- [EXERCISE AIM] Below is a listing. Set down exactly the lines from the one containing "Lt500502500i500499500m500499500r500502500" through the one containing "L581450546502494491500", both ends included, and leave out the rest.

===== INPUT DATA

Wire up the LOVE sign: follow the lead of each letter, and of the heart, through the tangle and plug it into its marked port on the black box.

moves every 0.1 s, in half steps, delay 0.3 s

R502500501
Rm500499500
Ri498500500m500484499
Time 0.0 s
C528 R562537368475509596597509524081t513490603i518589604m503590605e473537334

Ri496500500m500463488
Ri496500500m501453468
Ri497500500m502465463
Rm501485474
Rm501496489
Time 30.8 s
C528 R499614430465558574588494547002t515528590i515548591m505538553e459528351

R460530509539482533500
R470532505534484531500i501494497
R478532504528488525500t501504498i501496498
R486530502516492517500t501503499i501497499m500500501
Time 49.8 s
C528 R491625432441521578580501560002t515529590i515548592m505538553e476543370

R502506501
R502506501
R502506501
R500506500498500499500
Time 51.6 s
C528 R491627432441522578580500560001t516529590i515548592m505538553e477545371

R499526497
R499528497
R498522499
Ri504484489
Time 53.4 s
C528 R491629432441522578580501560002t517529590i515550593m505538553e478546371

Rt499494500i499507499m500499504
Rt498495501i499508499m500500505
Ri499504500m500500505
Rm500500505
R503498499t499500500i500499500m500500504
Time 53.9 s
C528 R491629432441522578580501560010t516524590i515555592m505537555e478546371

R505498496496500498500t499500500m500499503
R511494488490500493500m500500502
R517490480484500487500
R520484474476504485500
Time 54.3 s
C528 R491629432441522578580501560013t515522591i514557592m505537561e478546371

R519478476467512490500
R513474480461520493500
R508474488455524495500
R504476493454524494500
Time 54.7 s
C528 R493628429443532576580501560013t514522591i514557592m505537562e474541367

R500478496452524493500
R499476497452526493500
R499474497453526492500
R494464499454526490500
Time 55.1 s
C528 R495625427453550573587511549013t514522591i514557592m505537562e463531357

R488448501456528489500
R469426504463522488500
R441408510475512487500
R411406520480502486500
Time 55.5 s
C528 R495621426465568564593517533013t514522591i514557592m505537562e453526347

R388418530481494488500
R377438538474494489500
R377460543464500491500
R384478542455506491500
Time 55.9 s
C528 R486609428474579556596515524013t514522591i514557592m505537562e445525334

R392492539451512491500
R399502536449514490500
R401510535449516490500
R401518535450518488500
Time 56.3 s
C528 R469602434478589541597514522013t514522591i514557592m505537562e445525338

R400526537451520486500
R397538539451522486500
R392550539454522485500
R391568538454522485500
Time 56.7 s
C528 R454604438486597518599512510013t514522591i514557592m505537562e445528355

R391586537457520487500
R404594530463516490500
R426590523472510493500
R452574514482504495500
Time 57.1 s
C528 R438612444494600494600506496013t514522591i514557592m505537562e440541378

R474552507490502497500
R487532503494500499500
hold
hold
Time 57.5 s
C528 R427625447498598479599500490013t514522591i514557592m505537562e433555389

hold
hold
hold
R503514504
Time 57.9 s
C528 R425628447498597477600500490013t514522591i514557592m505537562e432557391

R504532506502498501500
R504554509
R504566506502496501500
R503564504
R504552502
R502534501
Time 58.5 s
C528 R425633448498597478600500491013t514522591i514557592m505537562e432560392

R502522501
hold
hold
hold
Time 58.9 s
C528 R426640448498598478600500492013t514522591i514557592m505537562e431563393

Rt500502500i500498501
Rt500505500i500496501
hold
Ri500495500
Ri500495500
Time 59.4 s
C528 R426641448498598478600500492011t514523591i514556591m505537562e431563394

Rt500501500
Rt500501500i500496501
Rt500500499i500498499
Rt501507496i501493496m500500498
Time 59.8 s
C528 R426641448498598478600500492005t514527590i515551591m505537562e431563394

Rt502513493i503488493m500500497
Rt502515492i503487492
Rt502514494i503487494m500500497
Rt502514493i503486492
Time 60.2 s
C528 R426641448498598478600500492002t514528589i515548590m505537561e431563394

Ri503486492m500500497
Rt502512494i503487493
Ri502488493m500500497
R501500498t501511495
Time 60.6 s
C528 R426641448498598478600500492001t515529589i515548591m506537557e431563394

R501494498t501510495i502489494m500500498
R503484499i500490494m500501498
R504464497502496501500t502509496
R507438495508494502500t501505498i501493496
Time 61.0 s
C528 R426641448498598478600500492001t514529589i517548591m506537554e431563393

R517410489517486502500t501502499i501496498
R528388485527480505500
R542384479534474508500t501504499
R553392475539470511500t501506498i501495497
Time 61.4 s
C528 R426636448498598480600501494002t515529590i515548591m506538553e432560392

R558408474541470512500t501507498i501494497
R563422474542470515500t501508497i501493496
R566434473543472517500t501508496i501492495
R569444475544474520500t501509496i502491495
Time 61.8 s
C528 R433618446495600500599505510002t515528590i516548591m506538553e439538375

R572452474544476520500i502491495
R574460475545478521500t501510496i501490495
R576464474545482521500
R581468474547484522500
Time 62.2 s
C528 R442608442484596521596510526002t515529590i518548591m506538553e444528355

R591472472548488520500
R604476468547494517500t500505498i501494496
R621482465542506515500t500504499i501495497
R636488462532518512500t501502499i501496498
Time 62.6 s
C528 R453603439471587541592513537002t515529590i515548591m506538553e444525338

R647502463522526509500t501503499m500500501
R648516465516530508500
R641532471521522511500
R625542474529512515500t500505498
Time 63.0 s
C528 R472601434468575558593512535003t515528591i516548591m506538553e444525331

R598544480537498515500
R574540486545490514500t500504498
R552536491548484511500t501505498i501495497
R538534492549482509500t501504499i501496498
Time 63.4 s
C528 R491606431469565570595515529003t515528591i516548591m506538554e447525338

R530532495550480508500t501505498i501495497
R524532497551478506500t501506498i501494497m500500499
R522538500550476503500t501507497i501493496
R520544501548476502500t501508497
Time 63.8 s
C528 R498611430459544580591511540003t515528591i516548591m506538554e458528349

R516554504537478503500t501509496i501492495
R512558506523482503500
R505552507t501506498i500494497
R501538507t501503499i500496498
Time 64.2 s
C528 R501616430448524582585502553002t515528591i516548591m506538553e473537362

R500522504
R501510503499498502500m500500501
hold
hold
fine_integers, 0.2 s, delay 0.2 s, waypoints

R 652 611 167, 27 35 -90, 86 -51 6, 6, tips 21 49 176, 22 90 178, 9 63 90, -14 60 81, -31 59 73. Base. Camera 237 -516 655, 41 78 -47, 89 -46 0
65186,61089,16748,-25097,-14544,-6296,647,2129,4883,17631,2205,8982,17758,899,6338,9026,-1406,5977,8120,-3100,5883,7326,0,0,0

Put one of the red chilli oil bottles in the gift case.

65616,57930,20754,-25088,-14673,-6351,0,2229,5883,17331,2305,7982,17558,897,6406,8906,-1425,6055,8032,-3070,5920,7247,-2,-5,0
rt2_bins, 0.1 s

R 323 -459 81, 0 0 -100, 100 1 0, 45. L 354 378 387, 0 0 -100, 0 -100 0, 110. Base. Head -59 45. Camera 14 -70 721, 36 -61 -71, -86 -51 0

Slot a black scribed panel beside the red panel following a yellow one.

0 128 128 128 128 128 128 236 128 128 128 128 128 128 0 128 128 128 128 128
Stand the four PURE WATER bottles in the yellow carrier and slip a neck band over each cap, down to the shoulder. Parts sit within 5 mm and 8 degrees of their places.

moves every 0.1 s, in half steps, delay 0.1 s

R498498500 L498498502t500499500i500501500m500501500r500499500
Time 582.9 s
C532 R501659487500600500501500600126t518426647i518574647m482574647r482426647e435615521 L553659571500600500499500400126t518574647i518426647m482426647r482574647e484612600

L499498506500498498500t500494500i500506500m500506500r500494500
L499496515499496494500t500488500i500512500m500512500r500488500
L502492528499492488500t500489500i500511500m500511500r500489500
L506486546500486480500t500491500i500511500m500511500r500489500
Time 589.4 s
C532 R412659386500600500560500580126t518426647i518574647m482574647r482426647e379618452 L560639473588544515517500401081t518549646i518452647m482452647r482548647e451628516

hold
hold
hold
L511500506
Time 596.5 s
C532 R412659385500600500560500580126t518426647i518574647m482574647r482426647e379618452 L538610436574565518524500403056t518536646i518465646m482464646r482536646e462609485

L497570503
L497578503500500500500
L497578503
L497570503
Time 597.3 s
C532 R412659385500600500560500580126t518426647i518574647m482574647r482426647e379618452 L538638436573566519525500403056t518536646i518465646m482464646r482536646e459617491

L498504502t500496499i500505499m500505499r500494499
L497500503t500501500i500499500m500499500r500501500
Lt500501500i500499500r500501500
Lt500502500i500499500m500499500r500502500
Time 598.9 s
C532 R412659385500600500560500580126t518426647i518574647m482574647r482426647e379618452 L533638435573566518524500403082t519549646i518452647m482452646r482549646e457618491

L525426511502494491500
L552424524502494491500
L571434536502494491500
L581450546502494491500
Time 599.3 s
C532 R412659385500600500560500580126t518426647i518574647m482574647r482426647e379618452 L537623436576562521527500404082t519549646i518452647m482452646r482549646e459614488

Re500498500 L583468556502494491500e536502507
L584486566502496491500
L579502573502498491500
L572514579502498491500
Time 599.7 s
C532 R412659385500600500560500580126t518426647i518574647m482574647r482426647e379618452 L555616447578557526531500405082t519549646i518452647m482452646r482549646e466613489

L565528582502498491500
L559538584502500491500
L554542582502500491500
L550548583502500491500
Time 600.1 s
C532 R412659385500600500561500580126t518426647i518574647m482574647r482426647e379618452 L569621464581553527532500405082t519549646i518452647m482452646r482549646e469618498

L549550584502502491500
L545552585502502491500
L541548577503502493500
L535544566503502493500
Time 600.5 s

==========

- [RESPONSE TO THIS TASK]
Lt500502500i500499500m500499500r500502500
Time 598.9 s
C532 R412659385500600500560500580126t518426647i518574647m482574647r482426647e379618452 L533638435573566518524500403082t519549646i518452647m482452646r482549646e457618491

L525426511502494491500
L552424524502494491500
L571434536502494491500
L581450546502494491500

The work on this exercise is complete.